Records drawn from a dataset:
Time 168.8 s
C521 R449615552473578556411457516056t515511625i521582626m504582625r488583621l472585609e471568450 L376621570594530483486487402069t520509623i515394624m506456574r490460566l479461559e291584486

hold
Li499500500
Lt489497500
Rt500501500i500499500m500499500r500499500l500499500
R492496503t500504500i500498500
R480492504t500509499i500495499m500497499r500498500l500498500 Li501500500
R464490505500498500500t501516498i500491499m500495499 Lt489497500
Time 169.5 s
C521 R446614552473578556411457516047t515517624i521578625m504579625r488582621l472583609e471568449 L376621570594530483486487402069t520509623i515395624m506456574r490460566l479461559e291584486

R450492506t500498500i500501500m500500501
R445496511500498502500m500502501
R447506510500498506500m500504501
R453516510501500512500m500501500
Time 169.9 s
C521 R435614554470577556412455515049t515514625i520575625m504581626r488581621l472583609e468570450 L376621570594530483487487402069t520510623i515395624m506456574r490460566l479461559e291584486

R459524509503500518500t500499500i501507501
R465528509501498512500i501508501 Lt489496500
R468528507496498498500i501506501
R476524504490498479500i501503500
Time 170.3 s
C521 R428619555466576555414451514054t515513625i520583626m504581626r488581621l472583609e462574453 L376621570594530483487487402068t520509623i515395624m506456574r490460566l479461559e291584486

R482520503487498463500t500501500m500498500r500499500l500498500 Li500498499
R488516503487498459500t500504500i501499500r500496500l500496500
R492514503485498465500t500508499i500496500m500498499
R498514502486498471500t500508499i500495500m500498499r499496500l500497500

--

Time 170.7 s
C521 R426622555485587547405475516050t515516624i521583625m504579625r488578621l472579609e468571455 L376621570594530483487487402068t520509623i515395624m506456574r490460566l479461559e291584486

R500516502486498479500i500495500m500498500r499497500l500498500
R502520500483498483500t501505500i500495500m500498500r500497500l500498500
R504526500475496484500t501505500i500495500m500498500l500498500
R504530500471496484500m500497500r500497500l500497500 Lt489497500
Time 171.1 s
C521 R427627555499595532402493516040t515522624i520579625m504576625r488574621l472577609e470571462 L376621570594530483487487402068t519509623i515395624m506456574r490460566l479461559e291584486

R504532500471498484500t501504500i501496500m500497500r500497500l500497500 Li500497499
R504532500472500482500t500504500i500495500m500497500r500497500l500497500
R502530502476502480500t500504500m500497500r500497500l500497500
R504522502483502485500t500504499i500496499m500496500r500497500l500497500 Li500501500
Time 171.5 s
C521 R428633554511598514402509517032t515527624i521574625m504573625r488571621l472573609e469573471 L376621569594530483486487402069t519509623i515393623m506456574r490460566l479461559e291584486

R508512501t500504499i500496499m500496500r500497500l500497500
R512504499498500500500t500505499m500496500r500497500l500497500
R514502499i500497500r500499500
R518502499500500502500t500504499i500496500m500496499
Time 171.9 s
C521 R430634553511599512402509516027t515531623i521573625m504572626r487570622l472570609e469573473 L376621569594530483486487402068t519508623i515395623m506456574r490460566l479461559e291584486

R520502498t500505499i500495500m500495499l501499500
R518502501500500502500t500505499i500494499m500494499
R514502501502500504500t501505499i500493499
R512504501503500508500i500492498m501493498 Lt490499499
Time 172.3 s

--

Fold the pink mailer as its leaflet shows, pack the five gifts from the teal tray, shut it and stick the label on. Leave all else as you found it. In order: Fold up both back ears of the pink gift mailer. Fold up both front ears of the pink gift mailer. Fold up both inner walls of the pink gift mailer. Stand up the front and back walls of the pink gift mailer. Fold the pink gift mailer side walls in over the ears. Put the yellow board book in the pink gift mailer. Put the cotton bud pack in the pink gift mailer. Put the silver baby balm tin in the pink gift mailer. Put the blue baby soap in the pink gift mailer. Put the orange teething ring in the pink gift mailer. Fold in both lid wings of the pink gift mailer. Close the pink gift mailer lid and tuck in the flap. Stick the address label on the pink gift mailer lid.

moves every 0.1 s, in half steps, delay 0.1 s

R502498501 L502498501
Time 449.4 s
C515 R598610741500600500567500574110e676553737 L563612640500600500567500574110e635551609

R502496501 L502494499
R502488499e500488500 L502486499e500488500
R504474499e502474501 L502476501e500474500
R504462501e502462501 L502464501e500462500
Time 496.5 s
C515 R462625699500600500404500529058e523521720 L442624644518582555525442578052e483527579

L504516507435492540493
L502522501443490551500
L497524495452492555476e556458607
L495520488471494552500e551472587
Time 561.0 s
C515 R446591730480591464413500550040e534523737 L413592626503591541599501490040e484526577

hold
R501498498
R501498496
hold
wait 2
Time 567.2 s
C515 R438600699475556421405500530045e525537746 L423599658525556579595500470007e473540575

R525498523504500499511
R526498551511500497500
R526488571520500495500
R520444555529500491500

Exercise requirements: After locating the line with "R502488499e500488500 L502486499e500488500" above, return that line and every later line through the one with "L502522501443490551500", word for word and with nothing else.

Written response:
R502488499e500488500 L502486499e500488500
R504474499e502474501 L502476501e500474500
R504462501e502462501 L502464501e500462500
Time 496.5 s
C515 R462625699500600500404500529058e523521720 L442624644518582555525442578052e483527579

L504516507435492540493
L502522501443490551500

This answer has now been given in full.